Капитан связывает нескольких убитых китайцев-бунтовщиков с еще живыми и бросает их на палубе — одни медленно умирают от голода, другие гниют. Я.А. отмечает в дневнике: «неслыханный поступок».
Сопоставимо ли это? Может, и тут одному пришлось лежать с мертвым телом другого, накрепко привязанным к его собственному? Целый час, а может, меньше или больше? Прежде чем его или ее сразил решающий удар?
Это я упустила, думала Биргитта. Вопрос в том, упустила ли это и худиксвалльская полиция. По крайней мере, я сомневаюсь, что они внимательно прочитали дневники перед тем, как одолжили их мне.
На ум приходит еще одна возможная мысль, хоть она и кажется в принципе нелепой. Знал ли преступник о событиях, описанных в дневнике Я.А.? Существует ли здесь странная связь через время и пространство?
Можно задать и вопрос, почему Виви Сундберг отдала ей дневники. Надеялась, что Биргитта прочитает их и, если найдет что-нибудь важное, сообщит? Может быть, и так, ведь дел у полиции невпроворот.
Вероятно, Виви Сундберг хитрее, чем мне казалось, подумала Биргитта. Не исключено, что она хочет использовать упрямую судью, вмешавшуюся в расследование.
Может, Виви Сундберг даже относится к моему упорству с уважением? Женщина, которой, по всей видимости, приходится нелегко с раздражающими коллегами-мужчинами?

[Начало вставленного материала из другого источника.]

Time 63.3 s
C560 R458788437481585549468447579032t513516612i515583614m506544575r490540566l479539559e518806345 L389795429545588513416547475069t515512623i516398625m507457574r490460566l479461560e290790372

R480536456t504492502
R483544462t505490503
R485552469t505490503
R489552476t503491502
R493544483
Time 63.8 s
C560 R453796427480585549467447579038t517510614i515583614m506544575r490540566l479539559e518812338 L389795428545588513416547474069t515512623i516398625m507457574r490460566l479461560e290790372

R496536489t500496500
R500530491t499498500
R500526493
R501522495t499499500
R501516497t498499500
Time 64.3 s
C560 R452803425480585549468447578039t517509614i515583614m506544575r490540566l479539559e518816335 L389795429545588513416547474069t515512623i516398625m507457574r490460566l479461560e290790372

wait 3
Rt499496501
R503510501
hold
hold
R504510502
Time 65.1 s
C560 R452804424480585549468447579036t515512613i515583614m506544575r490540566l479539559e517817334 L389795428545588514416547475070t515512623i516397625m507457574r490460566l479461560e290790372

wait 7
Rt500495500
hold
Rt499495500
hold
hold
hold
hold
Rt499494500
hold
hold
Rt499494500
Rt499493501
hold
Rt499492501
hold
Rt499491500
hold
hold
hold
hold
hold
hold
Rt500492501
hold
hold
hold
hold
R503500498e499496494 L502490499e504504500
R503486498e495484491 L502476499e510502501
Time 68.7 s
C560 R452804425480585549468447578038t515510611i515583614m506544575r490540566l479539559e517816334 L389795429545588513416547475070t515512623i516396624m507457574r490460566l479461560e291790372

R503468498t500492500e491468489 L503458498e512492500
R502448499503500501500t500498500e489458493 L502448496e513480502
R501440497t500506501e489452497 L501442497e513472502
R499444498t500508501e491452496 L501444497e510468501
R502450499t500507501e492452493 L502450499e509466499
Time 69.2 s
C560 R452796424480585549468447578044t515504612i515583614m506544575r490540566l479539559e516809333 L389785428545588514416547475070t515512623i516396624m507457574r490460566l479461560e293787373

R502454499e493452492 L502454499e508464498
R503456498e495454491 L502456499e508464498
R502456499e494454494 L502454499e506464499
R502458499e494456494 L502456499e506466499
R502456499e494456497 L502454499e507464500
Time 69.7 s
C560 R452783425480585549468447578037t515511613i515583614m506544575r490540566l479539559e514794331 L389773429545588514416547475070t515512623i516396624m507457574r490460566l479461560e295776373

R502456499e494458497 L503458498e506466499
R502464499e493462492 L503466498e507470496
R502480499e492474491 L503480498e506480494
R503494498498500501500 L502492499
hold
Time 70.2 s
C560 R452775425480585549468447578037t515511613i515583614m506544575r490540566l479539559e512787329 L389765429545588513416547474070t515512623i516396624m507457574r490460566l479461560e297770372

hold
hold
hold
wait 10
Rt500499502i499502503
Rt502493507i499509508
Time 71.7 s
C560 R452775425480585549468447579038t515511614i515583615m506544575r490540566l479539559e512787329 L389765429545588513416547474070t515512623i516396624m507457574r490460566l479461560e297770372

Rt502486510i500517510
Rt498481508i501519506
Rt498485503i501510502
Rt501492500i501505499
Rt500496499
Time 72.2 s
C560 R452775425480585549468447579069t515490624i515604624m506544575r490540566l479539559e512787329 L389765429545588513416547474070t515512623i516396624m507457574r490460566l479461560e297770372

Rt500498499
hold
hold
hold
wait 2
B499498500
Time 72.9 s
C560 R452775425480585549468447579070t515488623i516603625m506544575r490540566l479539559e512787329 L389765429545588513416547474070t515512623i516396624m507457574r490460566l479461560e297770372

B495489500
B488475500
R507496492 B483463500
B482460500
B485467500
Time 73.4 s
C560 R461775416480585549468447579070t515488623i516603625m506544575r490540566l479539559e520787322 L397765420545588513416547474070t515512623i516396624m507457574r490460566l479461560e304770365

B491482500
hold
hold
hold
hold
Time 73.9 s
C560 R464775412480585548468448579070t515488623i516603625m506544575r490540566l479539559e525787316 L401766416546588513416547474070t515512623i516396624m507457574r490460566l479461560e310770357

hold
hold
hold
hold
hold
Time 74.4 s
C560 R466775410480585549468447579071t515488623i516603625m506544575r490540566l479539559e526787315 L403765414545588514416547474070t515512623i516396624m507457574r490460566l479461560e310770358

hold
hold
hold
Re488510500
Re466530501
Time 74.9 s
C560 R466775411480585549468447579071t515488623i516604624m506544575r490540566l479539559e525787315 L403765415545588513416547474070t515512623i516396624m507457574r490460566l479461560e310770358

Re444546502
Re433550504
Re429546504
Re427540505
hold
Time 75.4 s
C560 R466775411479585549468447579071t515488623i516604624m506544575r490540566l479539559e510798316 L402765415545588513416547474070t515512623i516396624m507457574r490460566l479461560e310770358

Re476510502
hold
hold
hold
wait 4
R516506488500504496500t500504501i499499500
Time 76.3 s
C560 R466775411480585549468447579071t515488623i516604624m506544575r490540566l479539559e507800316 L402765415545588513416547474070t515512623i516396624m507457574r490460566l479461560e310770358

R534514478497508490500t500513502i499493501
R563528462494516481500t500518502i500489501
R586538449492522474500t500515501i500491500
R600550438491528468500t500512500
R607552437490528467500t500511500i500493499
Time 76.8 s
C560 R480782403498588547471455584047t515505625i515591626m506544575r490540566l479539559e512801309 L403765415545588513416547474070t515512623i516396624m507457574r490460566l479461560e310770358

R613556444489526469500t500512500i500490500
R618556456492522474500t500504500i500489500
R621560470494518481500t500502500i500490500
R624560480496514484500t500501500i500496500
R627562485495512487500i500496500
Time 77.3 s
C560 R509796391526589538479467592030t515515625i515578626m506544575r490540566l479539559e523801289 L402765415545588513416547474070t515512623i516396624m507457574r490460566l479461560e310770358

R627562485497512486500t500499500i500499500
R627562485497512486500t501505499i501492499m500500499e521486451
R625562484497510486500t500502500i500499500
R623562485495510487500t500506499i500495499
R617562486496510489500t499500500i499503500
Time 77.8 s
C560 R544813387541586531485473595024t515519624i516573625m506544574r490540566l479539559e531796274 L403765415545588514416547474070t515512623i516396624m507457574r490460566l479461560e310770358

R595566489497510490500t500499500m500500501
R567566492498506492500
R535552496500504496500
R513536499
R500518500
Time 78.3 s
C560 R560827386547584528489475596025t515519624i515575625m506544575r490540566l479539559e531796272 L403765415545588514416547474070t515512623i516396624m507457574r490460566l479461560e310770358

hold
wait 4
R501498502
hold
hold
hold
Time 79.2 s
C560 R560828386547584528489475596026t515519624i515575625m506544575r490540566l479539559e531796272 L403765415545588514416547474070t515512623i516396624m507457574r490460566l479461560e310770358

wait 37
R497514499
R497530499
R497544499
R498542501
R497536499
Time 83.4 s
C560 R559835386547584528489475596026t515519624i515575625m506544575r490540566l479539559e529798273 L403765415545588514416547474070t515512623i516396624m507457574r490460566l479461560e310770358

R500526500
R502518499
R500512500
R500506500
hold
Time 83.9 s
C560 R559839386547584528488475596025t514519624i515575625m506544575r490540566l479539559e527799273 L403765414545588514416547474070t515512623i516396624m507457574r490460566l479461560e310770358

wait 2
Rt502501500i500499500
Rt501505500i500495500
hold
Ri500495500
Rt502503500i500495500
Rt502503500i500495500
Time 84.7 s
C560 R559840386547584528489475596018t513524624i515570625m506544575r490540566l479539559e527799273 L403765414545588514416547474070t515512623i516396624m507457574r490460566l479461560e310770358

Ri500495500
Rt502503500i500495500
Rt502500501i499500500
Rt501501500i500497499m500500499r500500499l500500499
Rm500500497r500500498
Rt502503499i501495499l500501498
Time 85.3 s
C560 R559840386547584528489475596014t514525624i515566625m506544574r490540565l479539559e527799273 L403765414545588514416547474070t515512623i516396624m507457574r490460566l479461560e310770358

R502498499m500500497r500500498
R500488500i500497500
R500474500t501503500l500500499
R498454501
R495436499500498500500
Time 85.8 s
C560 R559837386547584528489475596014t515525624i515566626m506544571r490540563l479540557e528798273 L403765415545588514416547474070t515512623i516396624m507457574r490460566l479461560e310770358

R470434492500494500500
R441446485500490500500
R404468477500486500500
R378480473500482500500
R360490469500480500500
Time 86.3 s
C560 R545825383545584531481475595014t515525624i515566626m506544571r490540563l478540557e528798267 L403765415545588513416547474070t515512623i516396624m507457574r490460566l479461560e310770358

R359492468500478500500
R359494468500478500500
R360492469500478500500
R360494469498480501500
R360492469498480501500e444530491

В конце концов она решила вернуться в постель. То, что она обнаружила, пожалуй, должно заинтересовать Виви Сундберг. Особенно теперь, когда подозреваемый покончил с собой.
Она проспала до десяти, встала и, заглянув в Стаффаново расписание, увидела, что в Хельсингборг он вернется около трех. А когда села, собираясь позвонить Виви Сундберг, раздался звонок в дверь. Она открыла. На крыльце стоял невысокий китаец. С завернутой в пластик коробкой еды.
— Я ничего не заказывала, — удивленно сказала Биргитта Руслин.
— Это от Ли из Худиксвалля, — улыбнулся китаец. — Бесплатно. Она просит вас позвонить. У нас семейный бизнес.
— Ресторан «Шанхай»?
Он опять улыбнулся:
— Ресторан «Шанхай». Очень вкусная еда.
Он оставил коробку и с поклоном исчез за калиткой. Биргитта распаковала еду, вдохнула аппетитные запахи и поставила все в холодильник. Потом набрала номер Ли. На сей раз к телефону подошел сердитый мужчина. Биргитта решила, что это пресловутый вспыльчивый отец, который держался на кухне. Он позвал Ли, передал ей трубку.
— Спасибо за еду, — сказала Биргитта Руслин. — Это был сюрприз.